Хлопнула калитка, затем где-то щелкнул замок.
Эржи вскинула голову, перо застыло у нее в руках. Мы долго молча смотрели друг на друга, потом она снова склонилась над письмом и стала писать.
Закончив, Эржи пробежала написанное глазами — теперь уже не торопясь, — вложила в новый конверт, провела кончиком языка по краю, не сводя с меня глаз, запечатала и протянула мне.
— Пожалуйста, — сказала она таким тоном, словно спрашивала: ну а чего еще вы хотите от меня?
— Пусть вас не стесняет мое присутствие, — произнес я, помолчав. — Вы ложитесь. А я посижу и, когда все в доме уснут, осторожно открою окно…
Она поднесла палец к губам, показывая глазами на стену.
Мы сидели молча, и, если наши взгляды встречались, оба опускали глаза. Спустя некоторое время Эржи шепотом сказала:
— Нужно потушить свет. Не так заметно.
Она встала, подошла ко мне, повернула выключатель. Платье ее привело в движение воздух, и в нос мне ударил запах ее тела. Кухня исчезла, остались, усилившись во сто крат, голос, запах, неодолимое влечение. Я заставлял себя думать о Пали, упрямо, настойчиво, судорожно цепляясь за воспоминания, чтобы взять себя в руки, даже попытался считать… Но чувствовал, что все мои усилия напрасны… Нет, не могу!
Я вскочил.
— Уйду, — сказал я таким тоном, словно меня выгоняли.
Она поняла. Прошла в комнату, бесшумно приоткрыла окно, выглянула на улицу. Я поспешил за ней, и, когда оказался у нее за спиной, она отступила и коснулась меня…
Не в силах больше владеть собой, я обнял ее и, охваченный безумным порывом, прижал к себе…
Она отчаянно отбивалась, отталкивала меня, но тщетно: я не выпускал ее из своих объятий… Для меня не существовало ничего на свете, только Эржи и я, вернее, не было ни ее, ни меня, только мы вдвоем.
На следующий день я категорически заявил Йолан, что больше не пойду к жене Пали. Так и сказал: думай обо мне все, что хочешь, но не пойду. Дайте любое задание, самое что ни на есть трудное, только не это.
Я уже приготовился выслушать ее гневную проповедь, выдержать ее пристальный, подозрительный взгляд. Но вместо этого она молча согласилась со мной.

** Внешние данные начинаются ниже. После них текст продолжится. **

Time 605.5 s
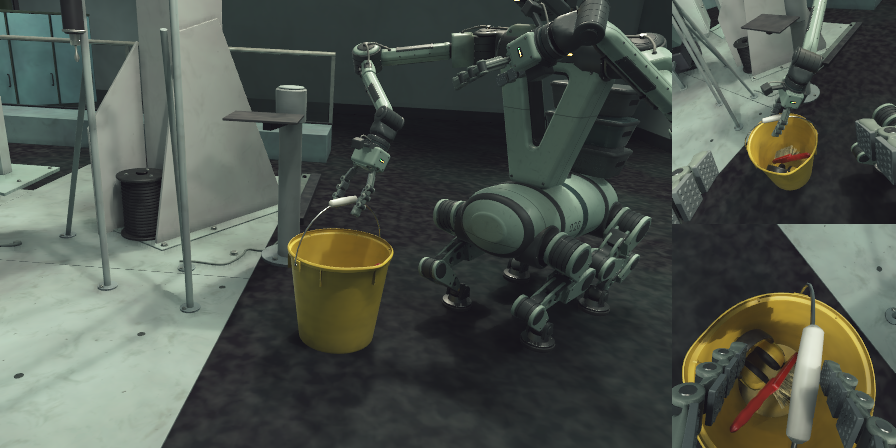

Я старался выбросить этот случай из головы. И если он тем не менее всплывал в памяти, старался оправдать себя тем, что в двадцать лет не я один терял голову и за грехи, совершенные в молодости, пожалуй, не стоит терзаться всю жизнь.
4
Как пьяный, выхожу я из дому, бреду по Юллёйскому шоссе, сажусь в такси, мимо меня стремительно бегут дома. На площади перед собором отпускаю такси.
Темные, безмолвные кусты, острый шпиль колокольни, казалось, собирается пронзить небо с красующейся на нем аляповатой луной. На скамейках шушукаются парочки. Я быстро прохожу мимо них и тут же сворачиваю за угол. Останавливаюсь у ограды и жду, не залает ли пес, иду дальше. Наконец оказываюсь перед той самой корчмой. Тишина, старая шелковица совсем одряхлела, столиков под ней уже нет. Нет и корчмы, двери ее замурованы. Иду по улице, вижу двухэтажный дом, останавливаюсь против него, первое окно справа от ворот. Какое оно маленькое! Две узенькие створки, сверху крохотная форточка. Неужели оно и тогда было таким? Да и тот ли это дом? Если вытяну руку вверх и подпрыгну, то, пожалуй, достану до второго этажа.